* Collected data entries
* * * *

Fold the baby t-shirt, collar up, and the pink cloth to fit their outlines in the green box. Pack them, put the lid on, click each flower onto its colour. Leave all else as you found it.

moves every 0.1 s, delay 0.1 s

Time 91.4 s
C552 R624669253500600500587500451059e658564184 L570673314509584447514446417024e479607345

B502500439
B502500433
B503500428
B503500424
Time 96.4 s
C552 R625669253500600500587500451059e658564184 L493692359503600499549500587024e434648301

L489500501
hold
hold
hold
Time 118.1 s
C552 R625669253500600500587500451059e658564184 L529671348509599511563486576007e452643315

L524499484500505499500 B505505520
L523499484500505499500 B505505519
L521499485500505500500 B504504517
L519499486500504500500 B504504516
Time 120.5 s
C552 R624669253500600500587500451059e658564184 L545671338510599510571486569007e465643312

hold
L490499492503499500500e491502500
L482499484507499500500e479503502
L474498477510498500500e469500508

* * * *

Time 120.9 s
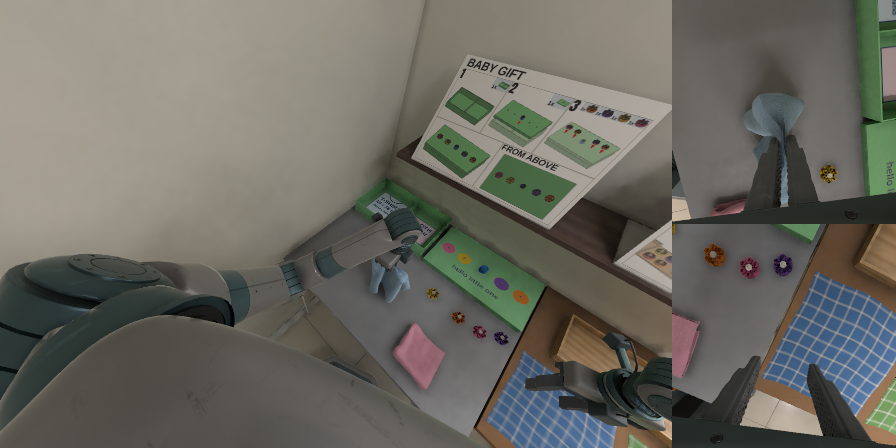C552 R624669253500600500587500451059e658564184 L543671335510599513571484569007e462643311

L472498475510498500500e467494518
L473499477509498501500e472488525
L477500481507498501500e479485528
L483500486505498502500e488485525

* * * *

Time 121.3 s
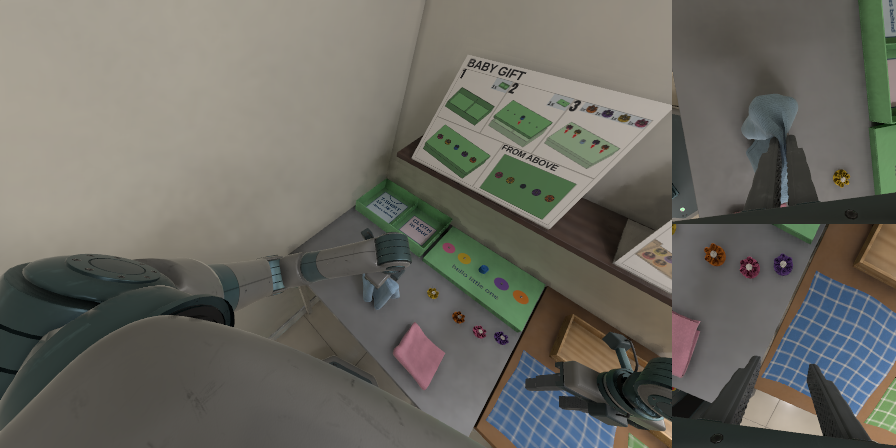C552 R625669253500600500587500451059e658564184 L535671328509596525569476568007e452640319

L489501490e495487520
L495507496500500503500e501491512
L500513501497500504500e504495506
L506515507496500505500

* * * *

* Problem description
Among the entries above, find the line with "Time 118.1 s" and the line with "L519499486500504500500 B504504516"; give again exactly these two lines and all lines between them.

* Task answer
Time 118.1 s
C552 R625669253500600500587500451059e658564184 L529671348509599511563486576007e452643315

L524499484500505499500 B505505520
L523499484500505499500 B505505519
L521499485500505500500 B504504517
L519499486500504500500 B504504516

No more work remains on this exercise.